No more wind. I squeeze my papa’s hand tight. Like thunder, big, metal boxes with cannons inside of them rolled in from the distance into the village, masked men holding guns, and my friends and their family dropping to the ground in disarray, limp and lifeless. What... what happened to them?
My papa squeezes my hand. Another gunshot. Time seems to stop. I can’t move my foot, and I’m stuck, motionless. Blood is oozing out of my foot, and I can’t feel a thing. My foot has no feeling, but not a numb, drugged feeling, more like a chilled, frozen feeling. Then pain. My foot erupts as though in flames, but slowly time goes returns to normal. I lie on the dirty ground, but my papa says we have to move. I can’t walk, so he just drags me urgently to shelter under some bushes along like a farmer pulling a dead goat, although in this case the dead goat is alive and is struggling with pain. Behind the bushes, my papa uses a pocketknife and digs it into my skin, and pushes at something. He flicks it out, and all hell breaks loose. Now, instead of local agonising burning like my foot was being burned on a stake, it feels like something went supernova in my whole body.
Screaming, I lay helpless as my papa covers my mouth, and whispers, “وسوف قتلك اذا كانت رؤيتك” “Be quiet.

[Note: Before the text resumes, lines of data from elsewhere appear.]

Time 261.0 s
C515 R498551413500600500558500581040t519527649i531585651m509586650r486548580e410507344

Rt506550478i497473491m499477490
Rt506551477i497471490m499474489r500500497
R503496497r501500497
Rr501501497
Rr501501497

They’ll kill you if they see you.” I know who “they” are. I learnt about them at school. At school they call them ISIS, and they shoot people because of something they believe in. They give us drills on how to get out of the school and run in case it happens, but teachers never say anything about what you do when it happens to you somewhere else. I guess they expect that the majority of the time, about 7 hours of the day, you will spend in school, and maybe they think they will attack when you are there. My papa pulls my hand, and taps my feet. I think this means to ask how my feet feel, so I look down and shake my head. But when I look back, he isn’t there. He was running out of the village. I follow him hobbling, thinking he will show me something, but all he does is to stop moving for a few minutes for me to catch up, and then he lets me lean on him, and then we start hobbling away again. Away from our home.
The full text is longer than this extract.